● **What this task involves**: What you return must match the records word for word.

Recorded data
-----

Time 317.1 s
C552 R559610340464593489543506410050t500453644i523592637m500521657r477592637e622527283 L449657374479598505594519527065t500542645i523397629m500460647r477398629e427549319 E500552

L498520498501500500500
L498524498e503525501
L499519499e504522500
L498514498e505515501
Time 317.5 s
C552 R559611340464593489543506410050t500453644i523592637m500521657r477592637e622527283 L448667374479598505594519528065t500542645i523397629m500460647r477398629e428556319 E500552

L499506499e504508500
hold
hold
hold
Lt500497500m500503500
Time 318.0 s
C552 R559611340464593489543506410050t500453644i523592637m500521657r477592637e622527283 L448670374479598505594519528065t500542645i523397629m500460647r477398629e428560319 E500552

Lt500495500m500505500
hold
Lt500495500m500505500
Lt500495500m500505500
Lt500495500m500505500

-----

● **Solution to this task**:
Time 317.1 s
C552 R559610340464593489543506410050t500453644i523592637m500521657r477592637e622527283 L449657374479598505594519527065t500542645i523397629m500460647r477398629e427549319 E500552

L498520498501500500500
L498524498e503525501
L499519499e504522500
L498514498e505515501
Time 317.5 s
C552 R559611340464593489543506410050t500453644i523592637m500521657r477592637e622527283 L448667374479598505594519528065t500542645i523397629m500460647r477398629e428556319 E500552

L499506499e504508500
hold
hold
hold
Lt500497500m500503500
Time 318.0 s
C552 R559611340464593489543506410050t500453644i523592637m500521657r477592637e622527283 L448670374479598505594519528065t500542645i523397629m500460647r477398629e428560319 E500552

Lt500495500m500505500
hold
Lt500495500m500505500
Lt500495500m500505500
Lt500495500m500505500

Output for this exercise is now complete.